Неимоверных усилий стоило Николке разбудить Мышлаевского. Тот по дороге шатался, два раза с грохотом зацепился за двери и в ванне заснул. Николка дежурил возле него, чтобы он не утонул. Турбин же старший, сам не зная зачем, прошел в темную гостиную, прижался к окну и слушал: опять далеко, глухо, как в вату, и безобидно бухали пушки, редко и далеко.
Елена рыжеватая сразу постарела и подурнела. Глаза красные. Свесив руки, печально она слушала Тальберга. Он сухой штабной колонной возвышался над ней и говорил неумолимо:
— Елена, никак иначе поступить нельзя.
Тогда Елена, помирившись с неизбежным, сказала так:
— Что ж, я понимаю. Ты, конечно, прав. Через дней пять-шесть, а? Может, положение еще изменится к лучшему?
Тут Тальбергу пришлось трудно. И даже свою вечную патентованную улыбку он убрал с лица. Оно постарело, и в каждой точке была совершенно решенная дума. Елена… Елена. Ах, неверная, зыбкая надежда… Дней пять… шесть…
И Тальберг сказал:
— Нужно ехать сию минуту. Поезд идет в час ночи…
…Через полчаса все в комнате с соколом было разорено. Чемодан на полу и внутренняя матросская крышка его дыбом. Елена, похудевшая и строгая, со складками у губ, молча вкладывала в чемодан сорочки, кальсоны, простыни. Тальберг, на коленях у нижнего ящика шкафа, ковырял в нем ключом. А потом… потом в комнате противно, как во всякой комнате, где хаос укладки, и еще хуже, когда абажур сдернут с лампы. Никогда. Никогда не сдергивайте абажур с лампы! Абажур священен. Никогда не убегайте крысьей побежкой на неизвестность от опасности. У абажура дремлите, читайте — пусть воет вьюга, — ждите, пока к вам придут.
Тальберг же бежал. Он возвышался, попирая обрывки бумаги, у застегнутого тяжелого чемодана в своей длинной шинели, в аккуратных черных наушниках, с гетманской серо-голубой кокардой и опоясан шашкой.

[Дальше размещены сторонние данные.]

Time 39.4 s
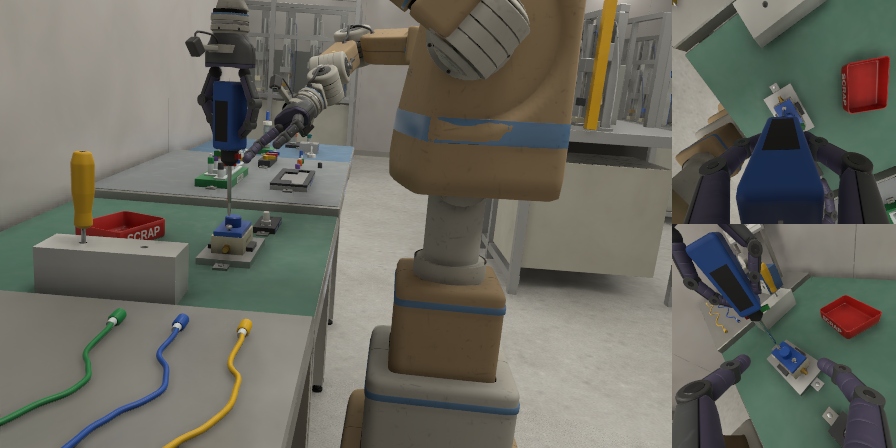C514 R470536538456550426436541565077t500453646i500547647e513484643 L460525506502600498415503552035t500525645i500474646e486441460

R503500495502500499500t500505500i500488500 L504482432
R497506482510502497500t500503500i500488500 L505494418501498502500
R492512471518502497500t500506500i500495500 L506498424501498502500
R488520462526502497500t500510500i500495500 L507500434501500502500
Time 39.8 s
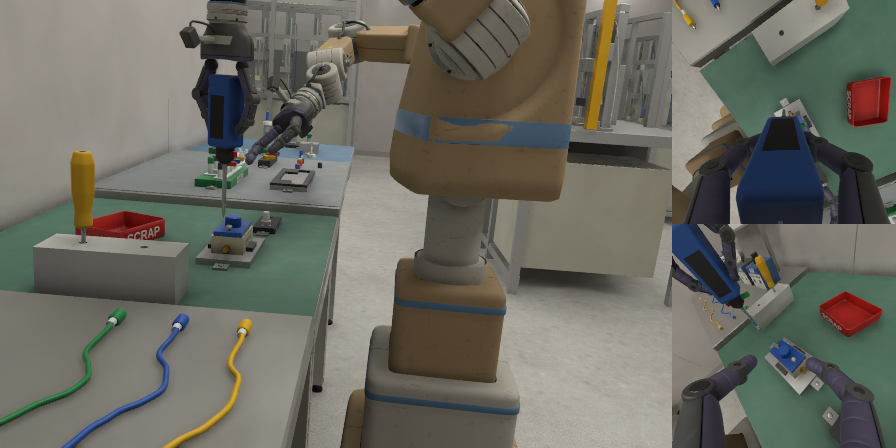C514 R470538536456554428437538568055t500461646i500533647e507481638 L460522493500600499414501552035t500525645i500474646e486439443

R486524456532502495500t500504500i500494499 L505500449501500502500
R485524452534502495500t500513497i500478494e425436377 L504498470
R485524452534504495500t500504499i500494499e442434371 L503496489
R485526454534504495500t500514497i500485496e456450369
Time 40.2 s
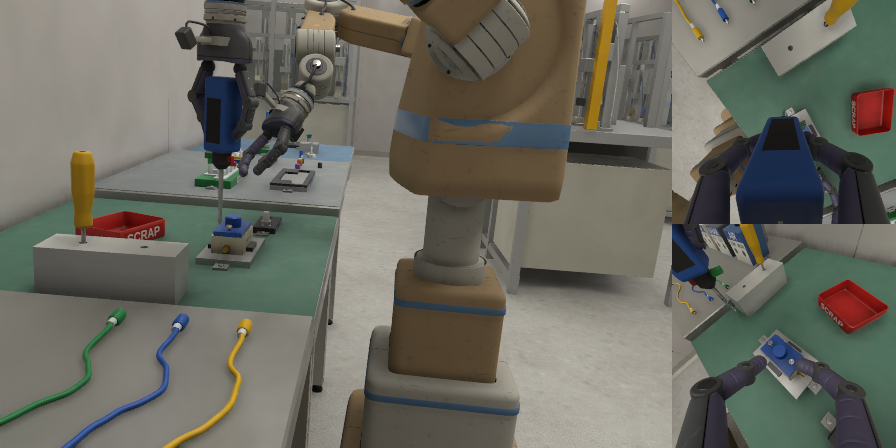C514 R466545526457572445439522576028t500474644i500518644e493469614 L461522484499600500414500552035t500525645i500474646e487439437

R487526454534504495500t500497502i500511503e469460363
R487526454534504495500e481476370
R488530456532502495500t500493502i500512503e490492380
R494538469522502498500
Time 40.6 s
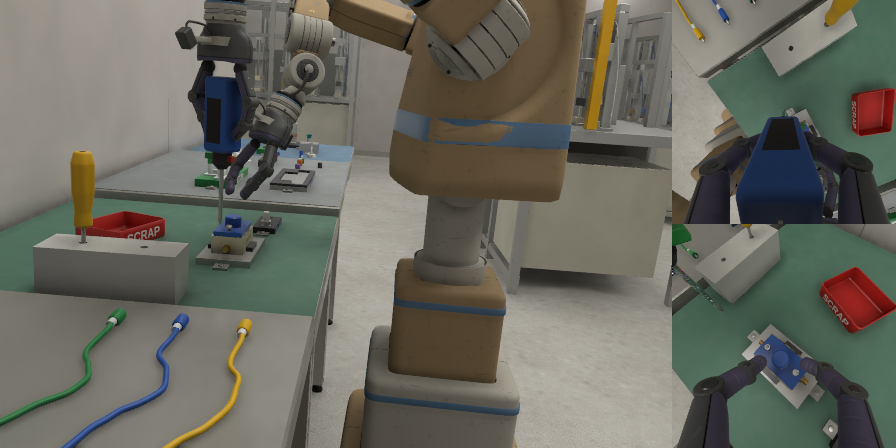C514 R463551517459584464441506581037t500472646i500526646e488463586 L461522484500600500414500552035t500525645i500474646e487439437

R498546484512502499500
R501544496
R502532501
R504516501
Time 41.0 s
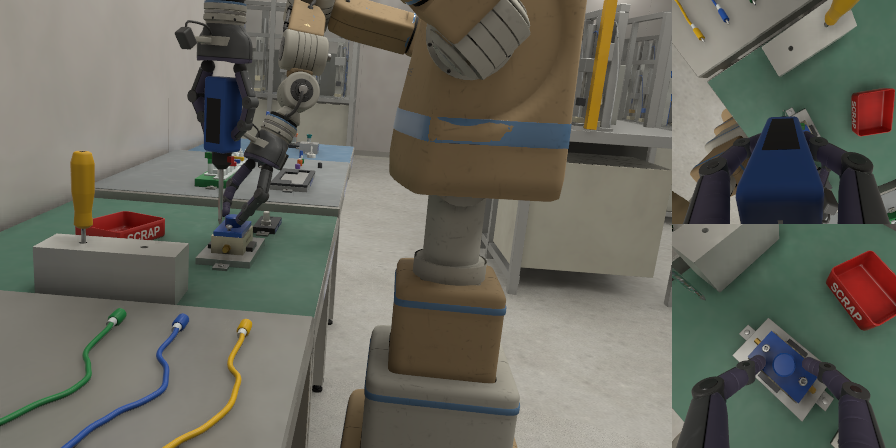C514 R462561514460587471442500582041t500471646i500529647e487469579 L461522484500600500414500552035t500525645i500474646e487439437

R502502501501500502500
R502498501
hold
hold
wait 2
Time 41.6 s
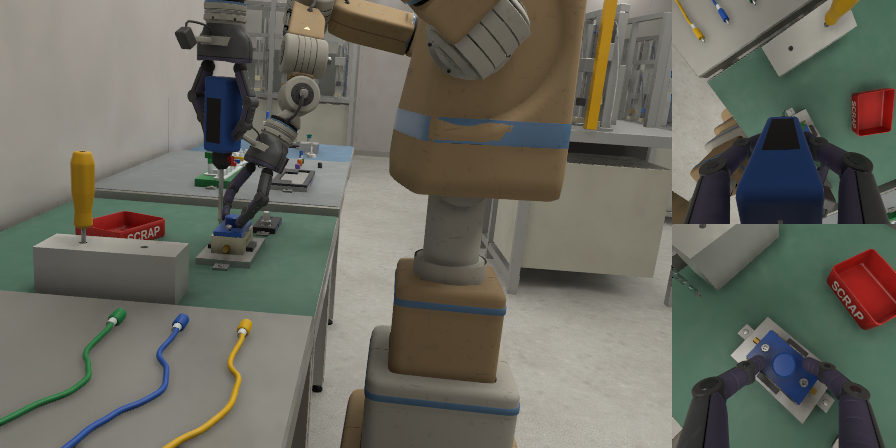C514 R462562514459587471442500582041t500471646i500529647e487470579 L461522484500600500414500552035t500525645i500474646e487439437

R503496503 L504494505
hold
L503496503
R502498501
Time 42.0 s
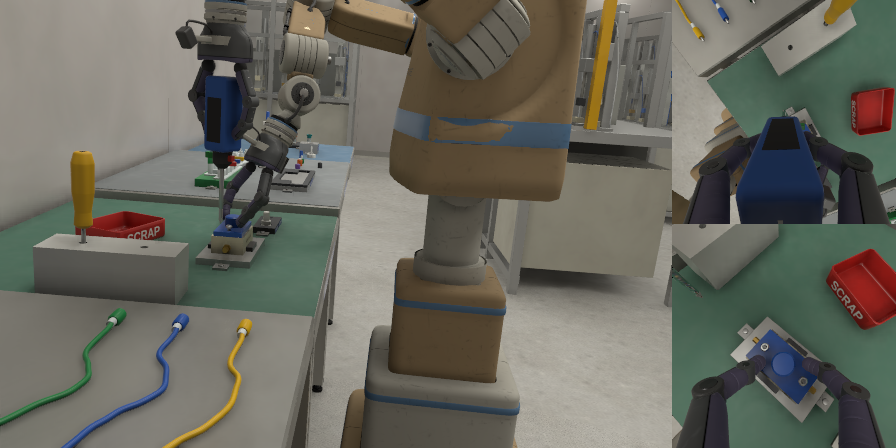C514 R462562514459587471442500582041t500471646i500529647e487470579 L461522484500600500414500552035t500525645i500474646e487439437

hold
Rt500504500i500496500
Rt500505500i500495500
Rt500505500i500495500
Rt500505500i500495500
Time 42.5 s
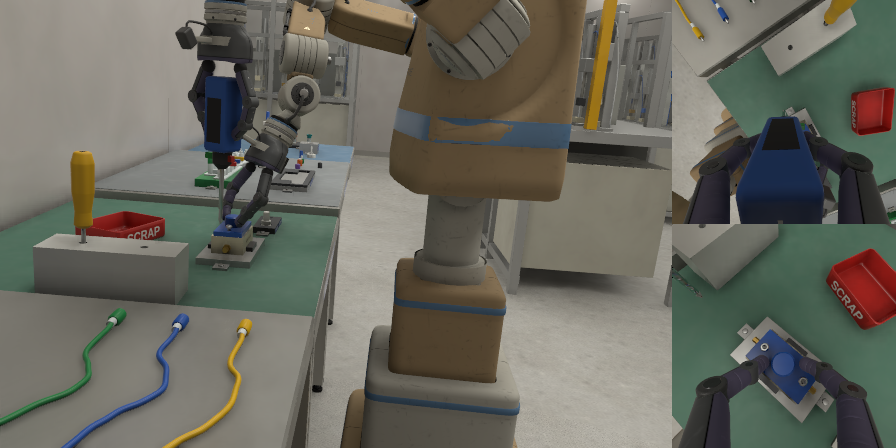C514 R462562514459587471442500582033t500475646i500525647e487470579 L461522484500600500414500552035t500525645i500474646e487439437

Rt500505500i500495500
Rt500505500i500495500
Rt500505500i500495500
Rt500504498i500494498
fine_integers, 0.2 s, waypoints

На дальнем пути Города I, Пассажирского уже стоит поезд — еще без паровоза, как гусеница без головы. В составе девять вагонов с ослепительно-белым электрическим светом. В составе в час ночи уходит в Германию штаб генерала фон Буссова. Тальберга берут: у Тальберга нашлись связи… Гетманское министерство — это глупая и пошлая оперетка (Тальберг любил выражаться тривиально, но сильно, как, впрочем, и сам гетман. Тем более пошлая, что…
— Пойми (шепот), немцы оставляют гетмана на произвол судьбы, и очень, очень может быть, что Петлюра войдет… а это, знаешь ли…
О, Елена знала! Елена отлично знала. В марте 1917 года Тальберг был первый, — поймите, первый, — кто пришел в военное училище с широченной красной повязкой на рукаве. Это было в самых первых числах, когда все еще офицеры в Городе при известиях из Петербурга становились кирпичными и уходили куда-то, в темные коридоры, чтобы ничего не слышать. Тальберг как член революционного военного комитета, а не кто иной, арестовал знаменитого генерала Петрова. Когда же к концу знаменитого года в Городе произошло уже много чудесных и странных событий и родились в нем какие-то люди, не имеющие сапог, но имеющие широкие шаровары, выглядывающие из-под солдатских серых шинелей, и люди эти заявили, что они не пойдут ни в коем случае из Города на фронт, потому что на фронте им делать нечего, что они останутся здесь, в Городе, Тальберг сделался раздражительным и сухо заявил, что это не то, что нужно, пошлая оперетка. И он оказался до известной степени прав: вышла действительно оперетка, но не простая, а с большим кровопролитием. Людей в шароварах в два счета выгнали из Города серые разрозненные полки, которые пришли откуда-то из-за лесов, с равнины, ведущей к Москве. Тальберг сказал, что те в шароварах — авантюристы, а корни в Москве, хоть эти корни и большевистские.